2024年6月18日火曜日

路上演劇祭Japan in 浜松2024 ある雑感(写真とともに語る)

 

路上演劇祭の路上を平仮名にすると、“ろじょう”となる。
“ろじょう”というと、途端に心もとない気がして、
ろじょ―だか、じょうろだか、ろーぞだか、どーぞだか、よくわからなくなり、
六月なのによく晴れた空から、大きなジョウロで草花のように水をかけてもらいたくなる。
 
ジョウロを漢字にすると、“如雨露”。
途端に俳人を気取り洒落た夏の季語を使って、一句ひねりたくなる(あるいはならない)
 
とはいえ、巨大なジョウロで撒かれるように雨が降ると、
有楽街で開かれようとしている“路上演劇祭”は困る。
雨でもどんと来いだが、有楽街では出来なくなる。

 開演の十三時を間際に控え、誰かが不吉なことを言う。
「段々日影がなくなってきた」
太陽に支配されるかもしれない。
(それは杞憂に終わる。
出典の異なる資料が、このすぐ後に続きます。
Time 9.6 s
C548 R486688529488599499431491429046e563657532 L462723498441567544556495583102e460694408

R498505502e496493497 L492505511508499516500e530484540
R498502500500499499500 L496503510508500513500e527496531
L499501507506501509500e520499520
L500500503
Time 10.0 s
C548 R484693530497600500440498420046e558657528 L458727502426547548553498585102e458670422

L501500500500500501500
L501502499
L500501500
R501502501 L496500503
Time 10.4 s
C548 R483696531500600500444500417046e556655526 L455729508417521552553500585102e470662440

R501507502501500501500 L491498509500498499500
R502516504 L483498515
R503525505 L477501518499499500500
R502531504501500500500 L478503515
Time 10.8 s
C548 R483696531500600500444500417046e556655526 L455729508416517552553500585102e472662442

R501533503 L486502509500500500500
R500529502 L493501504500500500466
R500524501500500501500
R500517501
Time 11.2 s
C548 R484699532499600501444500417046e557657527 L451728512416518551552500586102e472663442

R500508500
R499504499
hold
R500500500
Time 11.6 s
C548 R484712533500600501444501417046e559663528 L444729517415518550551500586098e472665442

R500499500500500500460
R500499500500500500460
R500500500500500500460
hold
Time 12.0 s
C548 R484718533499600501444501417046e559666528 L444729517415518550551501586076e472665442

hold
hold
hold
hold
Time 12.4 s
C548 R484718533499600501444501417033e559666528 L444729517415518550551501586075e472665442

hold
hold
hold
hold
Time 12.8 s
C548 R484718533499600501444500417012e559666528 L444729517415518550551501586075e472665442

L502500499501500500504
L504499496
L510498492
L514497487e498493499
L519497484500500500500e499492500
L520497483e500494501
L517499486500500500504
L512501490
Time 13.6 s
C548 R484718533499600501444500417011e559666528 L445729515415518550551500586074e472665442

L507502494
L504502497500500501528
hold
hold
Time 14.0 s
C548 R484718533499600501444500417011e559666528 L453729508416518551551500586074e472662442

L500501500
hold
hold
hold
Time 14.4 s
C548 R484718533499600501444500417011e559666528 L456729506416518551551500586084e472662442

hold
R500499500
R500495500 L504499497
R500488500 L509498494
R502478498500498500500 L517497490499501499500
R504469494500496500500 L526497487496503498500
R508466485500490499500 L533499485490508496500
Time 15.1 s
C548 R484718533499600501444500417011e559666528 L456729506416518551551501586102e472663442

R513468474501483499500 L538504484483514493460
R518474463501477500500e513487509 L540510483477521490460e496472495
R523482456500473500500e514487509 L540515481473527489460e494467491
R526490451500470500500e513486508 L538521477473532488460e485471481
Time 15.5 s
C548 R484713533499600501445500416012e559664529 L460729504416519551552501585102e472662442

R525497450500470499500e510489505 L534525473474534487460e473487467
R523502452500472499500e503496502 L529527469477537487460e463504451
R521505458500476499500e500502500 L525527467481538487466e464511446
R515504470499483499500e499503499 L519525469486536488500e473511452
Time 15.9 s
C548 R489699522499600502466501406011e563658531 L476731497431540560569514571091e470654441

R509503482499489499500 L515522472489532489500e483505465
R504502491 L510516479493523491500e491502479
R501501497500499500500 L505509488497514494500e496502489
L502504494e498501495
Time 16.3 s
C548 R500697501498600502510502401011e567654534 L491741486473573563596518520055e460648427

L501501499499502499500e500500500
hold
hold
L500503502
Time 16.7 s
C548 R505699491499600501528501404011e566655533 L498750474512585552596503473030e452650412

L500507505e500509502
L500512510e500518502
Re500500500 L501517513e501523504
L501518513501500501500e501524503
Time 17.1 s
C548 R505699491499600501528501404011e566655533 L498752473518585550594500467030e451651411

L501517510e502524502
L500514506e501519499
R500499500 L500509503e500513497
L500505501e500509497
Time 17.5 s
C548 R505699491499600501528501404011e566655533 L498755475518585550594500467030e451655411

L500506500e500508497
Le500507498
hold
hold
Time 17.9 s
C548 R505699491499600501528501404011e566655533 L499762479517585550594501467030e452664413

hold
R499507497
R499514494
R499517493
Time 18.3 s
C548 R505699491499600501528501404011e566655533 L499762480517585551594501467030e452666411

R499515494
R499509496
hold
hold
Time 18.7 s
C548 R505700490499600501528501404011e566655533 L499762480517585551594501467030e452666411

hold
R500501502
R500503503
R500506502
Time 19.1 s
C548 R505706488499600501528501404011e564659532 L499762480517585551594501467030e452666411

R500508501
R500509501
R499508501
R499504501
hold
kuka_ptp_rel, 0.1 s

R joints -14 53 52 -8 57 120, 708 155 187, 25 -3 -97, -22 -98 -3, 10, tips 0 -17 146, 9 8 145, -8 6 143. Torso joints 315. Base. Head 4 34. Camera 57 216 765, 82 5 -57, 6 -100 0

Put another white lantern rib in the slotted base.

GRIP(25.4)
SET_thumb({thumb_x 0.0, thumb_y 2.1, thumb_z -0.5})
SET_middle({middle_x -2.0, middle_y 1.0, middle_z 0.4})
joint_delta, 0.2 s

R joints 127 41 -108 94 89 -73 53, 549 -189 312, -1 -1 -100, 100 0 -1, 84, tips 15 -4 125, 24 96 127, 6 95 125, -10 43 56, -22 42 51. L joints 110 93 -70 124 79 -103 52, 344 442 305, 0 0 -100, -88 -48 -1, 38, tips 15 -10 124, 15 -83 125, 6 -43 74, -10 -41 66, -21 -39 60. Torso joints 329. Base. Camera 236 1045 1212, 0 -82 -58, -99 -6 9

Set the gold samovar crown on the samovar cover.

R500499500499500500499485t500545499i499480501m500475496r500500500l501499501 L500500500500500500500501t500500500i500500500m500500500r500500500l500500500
いずれ建物で影になる時間が訪れ、通りをさあっと涼しい風さえ吹く)

 そんな心配をよそに、非情にも時間通り、開催の鬨を告げる。
MCは、まりまり、ぷちまり、寺田の連合軍がリレーでつなぐ。













【出張お芝居!ぷちまり】

あなたたちは、いつまで出張お芝居を続けるのだ。
学生生活に期限があることを知りながら、今にすべてを燃やす人々よ。
二組にわかれ、同時進行で別の芝居が展開される。
便宜的にどちらかの演劇を観る観客も含め、盛大に重層的な場と化す。












【URARA】

「新聞紙を体に巻いた踊り」と地方紙の女性記者に記されたが、
ある意味正しく、ひとつの驚きを正直に表わした言葉だと思う。
なぜ彼女が新聞記者を志したのか知らないが、
まさか、仕事の結晶である新聞がこのように使われるとは予測もしなかっただろう。













【キング人民共和国】

ここには王様(キング)はいない。
王様を演じる者たちがいるのみだ。
我々は、巨万の民の内ひとりしかいない王様にはなれないことを知っている。
また、そんな者になってみても仕方がないこともよく知っている。
なれる者にすでになっている。



 










【浜松キャラバン隊】

そもそも、天気が悪いとはどういうことなのか?
雨が降ることは良くないことなのだろうか?
天候ごときに左右されるよりも大切なことはあると思う
たとえば、花に水をやるように。













【木の実プロデュース】

私たちが交換する物は何なのか。
考えて見ても仕方がない。
鉢合わせてしまったからには、どうしようもないのだ。
その後のことは、プレートに書かれたオノマトペを見てから考えよう。













alaALALive

腰に手をあてて「ぷは~」と飲み干すのは、
銭湯でのコーヒー牛乳以来かもしれない。
いや、これは昭和の時代の宴会か。
「一気一気一気一気‥‥‥」
昭和を知らぬ若者が、飲み物もなしに唱和する。













【劇団天文座】

背中で物を語ったのは、いつの時代か。
整列が美しいのは、試合終了を告げられた高校球児か。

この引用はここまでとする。